Genetic engineering of porcine endothelial cell lines for evaluation of human-to-pig xenoreactive immune responses

Abstract

Xenotransplantation (cross-species transplantation) using genetically-engineered pig organs offers a potential solution to address persistent organ shortage. Current evaluation of porcine genetic modifications is to monitor the nonhuman primate immune response and survival after pig organ xenotransplantation. This measure is an essential step before clinical xenotransplantation trials, but it is time-consuming, costly, and inefficient with many variables. We developed an efficient approach to quickly examine human-to-pig xeno-immune responses in vitro. A porcine endothelial cell was characterized and immortalized for genetic modification. Five genes including GGTA1, CMAH, β4galNT2, SLA-I α chain, and β2-microglobulin that are responsible for the production of major xenoantigens (αGal, Neu5Gc, Sda, and SLA-I) were sequentially disrupted in immortalized porcine endothelial cells using CRISPR/Cas9 technology. The elimination of αGal, Neu5Gc, Sda, and SLA-I dramatically reduced the antigenicity of the porcine cells, though the cells still retained their ability to provoke human natural killer cell activation. In summary, evaluation of human immune responses to genetically modified porcine cells in vitro provides an efficient method to identify ideal combinations of genetic modifications for improving pig-to-human compatibility, which should accelerate the application of xenotransplantation to humans.

Figure 1

Morphology of primary pLDEC (passage 12) and WT ipLDEC (passage 25 after immortalization).

Figure 2

Phenotype of GM ipLDEC. Flow cytometric analysis of the absence of αGal (A), Sda (C), and SLA-I (D), and reduction of Neu5Gc (B) on ipLDEC (due to uptake of Neu5Gc glycan from Neu5Gc-rich FBS in culture medium).

Figure 3

Genotype of GM ipLDEC. Each gRNA targeted region was amplified by PCR. Sanger sequencing revealed mutations in GGTA1, CMAH, β4galNT2, and B2M genes.

Figure 4

Characterization of primary pLDEC and immortalized porcine liver-derived endothelial cells (ipLDEC).
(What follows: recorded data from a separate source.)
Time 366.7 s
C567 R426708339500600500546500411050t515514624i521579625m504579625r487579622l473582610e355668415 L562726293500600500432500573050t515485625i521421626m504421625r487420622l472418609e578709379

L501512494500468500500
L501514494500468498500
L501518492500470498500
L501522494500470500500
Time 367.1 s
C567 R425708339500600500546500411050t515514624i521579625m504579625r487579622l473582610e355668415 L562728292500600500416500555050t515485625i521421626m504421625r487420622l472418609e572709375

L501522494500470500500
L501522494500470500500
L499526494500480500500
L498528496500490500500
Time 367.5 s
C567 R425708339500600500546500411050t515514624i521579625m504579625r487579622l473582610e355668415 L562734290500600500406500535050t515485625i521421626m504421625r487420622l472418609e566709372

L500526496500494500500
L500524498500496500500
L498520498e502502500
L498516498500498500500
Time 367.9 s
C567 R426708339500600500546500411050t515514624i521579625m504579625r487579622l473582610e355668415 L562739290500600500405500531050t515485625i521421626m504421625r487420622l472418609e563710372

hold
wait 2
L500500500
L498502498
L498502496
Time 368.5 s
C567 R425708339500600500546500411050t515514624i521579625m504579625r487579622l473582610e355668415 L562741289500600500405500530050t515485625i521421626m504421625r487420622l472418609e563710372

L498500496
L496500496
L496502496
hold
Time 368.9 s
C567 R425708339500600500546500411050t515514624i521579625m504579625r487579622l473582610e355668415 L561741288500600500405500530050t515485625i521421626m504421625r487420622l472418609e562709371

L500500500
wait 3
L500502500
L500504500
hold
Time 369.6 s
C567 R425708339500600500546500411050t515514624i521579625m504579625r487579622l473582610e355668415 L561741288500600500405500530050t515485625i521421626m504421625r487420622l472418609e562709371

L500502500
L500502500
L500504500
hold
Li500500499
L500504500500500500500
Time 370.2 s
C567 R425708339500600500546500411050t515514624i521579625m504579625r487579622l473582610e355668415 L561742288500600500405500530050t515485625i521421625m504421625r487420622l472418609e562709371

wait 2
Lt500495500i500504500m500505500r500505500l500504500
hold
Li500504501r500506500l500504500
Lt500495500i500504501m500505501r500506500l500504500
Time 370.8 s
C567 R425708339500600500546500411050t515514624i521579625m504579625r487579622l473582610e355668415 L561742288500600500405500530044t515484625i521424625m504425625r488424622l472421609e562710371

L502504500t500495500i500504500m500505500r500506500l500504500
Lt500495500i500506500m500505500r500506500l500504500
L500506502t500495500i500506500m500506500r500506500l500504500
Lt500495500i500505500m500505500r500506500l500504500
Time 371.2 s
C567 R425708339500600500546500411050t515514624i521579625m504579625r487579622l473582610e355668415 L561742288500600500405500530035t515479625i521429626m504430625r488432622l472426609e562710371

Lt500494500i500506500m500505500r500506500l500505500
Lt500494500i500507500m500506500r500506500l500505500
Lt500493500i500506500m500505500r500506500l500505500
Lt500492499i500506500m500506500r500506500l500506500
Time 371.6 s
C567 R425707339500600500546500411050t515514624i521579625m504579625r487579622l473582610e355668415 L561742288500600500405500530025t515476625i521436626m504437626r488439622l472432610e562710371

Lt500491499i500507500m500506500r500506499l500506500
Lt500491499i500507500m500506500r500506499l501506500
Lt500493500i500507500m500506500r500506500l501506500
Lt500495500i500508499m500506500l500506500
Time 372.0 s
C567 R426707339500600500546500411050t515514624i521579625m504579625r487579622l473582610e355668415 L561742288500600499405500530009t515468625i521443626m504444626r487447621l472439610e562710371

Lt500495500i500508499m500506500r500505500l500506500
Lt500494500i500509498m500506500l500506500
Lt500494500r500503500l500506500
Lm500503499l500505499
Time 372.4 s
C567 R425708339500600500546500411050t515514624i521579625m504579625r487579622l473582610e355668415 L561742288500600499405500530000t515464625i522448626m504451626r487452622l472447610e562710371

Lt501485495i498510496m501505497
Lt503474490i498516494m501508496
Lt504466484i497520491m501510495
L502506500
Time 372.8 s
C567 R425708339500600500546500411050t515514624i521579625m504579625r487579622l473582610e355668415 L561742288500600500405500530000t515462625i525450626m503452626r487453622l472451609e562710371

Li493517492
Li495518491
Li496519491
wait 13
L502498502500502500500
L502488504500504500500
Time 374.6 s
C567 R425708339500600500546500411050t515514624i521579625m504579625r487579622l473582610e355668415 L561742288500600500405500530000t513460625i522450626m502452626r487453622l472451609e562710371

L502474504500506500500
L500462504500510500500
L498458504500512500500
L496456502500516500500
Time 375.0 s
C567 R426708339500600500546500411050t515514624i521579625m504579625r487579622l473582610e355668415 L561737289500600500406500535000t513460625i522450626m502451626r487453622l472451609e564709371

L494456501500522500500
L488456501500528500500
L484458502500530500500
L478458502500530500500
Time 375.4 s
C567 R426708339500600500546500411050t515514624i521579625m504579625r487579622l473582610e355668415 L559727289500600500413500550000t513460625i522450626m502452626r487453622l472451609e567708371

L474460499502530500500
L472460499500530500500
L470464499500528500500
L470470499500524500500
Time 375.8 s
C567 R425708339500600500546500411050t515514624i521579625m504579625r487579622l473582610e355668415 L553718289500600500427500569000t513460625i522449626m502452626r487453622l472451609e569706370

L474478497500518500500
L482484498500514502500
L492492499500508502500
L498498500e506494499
Porcine cells were analyzed for endothelial cell markers, including cell surface expression of CD31, intracellular expression of von Willebrand factor (VWF), and E-selectin (rhTNF-α stimulation) by flow cytometry. SLA-I and SLA-II expression in porcine cells before and after porcine IFN-γ stimulation (pIFN-γ) were examined by flow cytometric analysis using specific antibodies. Primary pLDEC (passage 15–20) and ipLDEC (passage 20–30 after immortalization) were used for characterization.

Figure 5

Comparison of human serum antibody binding to TKO and 5GKO ipLDEC lines. Human sera from 20 patients on the kidney transplant wait-list were incubated with TKO (GGTA1/CMAH/β4galNT2) or 5GKO (GGTA1/CMAH/ β4galNT2/SLA-I α chain/B2M) ipLDEC. Subsequently, fluorescent conjugated anti-human IgG or IgM was used to evaluate human IgG or IgM binding to the cells, with mean fluorescence intensity (MFI). Mann–Whitney test was used to analyze the differences between TKO and 5GKO ipLDEC lines. Human serum IgG exhibited significantly decreased binding to 5GKO ipLDEC compared to TKO ipLDEC (p < 0.0001). Human serum IgM binding to 5GKO ipLDEC was also significantly reduced compared to TKO ipLDEC, (p = 0.0443). Unfilled dots and triangles represented low PRA (< 10%) serum samples (n = 2). All other serum samples (n = 18) shown in dots were from individuals with high PRA (> 90%).

Figure 6

Human NK cell degranulation following porcine cell stimulation. Human PBMCs from three donors were treated with human IL-2 (20 ng/mL) for 5 days to expand NK cells, then cocultured with WT, TKO, and 5GKO ipLDEC for 2 h. Cells were stained with antibodies to CD45, CD3, CD56, and CD107a. Flow cytometry analysis was gated on NK cells (CD3^-CD56⁺) and monitored for the percentage of CD107a positive cells (left) and surface expression of CD107a (MFI) (right). Statistical significance was calculated by one-way ANOVA, Tukey’s multiple comparisons test (ns not significant; ***p < 0.001; ****p < 0.0001).